Statute of Limitations
Addie had been certain he would call the minute he got her letter, or the next day, or the next.
It’s been a month now, and still no word.
She can’t sleep. At night she paces. During the day she is curt with customers. She argues with Peale, badgers the mailman. She fires Vivian — twice — and rehires her.
Everyone is afraid of her. Everyone avoids her.

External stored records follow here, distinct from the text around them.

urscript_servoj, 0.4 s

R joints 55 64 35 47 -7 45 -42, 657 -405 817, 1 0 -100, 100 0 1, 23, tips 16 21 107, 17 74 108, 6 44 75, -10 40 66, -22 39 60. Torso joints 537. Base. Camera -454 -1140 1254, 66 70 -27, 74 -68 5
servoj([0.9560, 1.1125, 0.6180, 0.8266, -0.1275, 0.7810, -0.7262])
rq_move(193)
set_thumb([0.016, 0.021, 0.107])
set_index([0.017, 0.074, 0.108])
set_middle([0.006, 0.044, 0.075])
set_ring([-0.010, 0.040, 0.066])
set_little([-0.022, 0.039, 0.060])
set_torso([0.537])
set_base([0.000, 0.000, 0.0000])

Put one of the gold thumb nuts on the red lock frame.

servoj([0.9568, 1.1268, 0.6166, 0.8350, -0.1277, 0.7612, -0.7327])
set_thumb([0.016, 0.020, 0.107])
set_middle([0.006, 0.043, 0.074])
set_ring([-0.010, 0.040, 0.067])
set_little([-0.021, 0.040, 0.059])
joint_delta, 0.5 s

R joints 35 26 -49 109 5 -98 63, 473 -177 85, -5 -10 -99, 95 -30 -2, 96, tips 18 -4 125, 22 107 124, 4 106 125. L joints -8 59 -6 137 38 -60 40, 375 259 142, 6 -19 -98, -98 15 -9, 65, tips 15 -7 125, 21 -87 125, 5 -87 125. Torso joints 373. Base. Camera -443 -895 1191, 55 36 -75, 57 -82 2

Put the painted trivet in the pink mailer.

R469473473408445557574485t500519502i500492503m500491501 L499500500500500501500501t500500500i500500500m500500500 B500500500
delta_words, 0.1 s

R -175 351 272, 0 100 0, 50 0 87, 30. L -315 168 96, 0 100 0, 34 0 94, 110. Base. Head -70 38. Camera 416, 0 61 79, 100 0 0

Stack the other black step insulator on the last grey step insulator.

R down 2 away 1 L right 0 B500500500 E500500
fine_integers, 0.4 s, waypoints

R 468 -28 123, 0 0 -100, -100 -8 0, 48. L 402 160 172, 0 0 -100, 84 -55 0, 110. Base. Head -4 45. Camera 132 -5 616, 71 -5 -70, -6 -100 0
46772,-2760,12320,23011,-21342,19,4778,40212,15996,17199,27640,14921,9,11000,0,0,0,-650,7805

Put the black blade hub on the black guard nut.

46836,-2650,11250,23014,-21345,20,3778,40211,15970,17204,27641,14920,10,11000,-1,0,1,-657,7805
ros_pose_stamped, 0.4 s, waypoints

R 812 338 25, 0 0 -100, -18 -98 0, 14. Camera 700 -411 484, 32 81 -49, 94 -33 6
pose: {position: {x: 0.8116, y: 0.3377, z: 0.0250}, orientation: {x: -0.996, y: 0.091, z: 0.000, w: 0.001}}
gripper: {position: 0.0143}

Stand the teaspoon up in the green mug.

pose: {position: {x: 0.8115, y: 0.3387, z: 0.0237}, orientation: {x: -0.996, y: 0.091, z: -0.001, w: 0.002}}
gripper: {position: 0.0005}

Sometimes when she is alone in the store, she throws books — cheap paperbacks. Sometimes she screams. The screaming, finally, is what scares her into calling the lawyer again.
“What’s he thinking?” she says. “What can he do?”
“You understand I bill for phone consultations at my regular hourly rate,” the lawyer says.
“Of course.” She is on the edge of screaming again.
“So let’s start with, what do you want him to do? What do you want from him?”
“Nothing. Just to talk — I want him to call me. Talk to me.”
“But legally, what do you want? I’m a lawyer; what advice do you want from me?”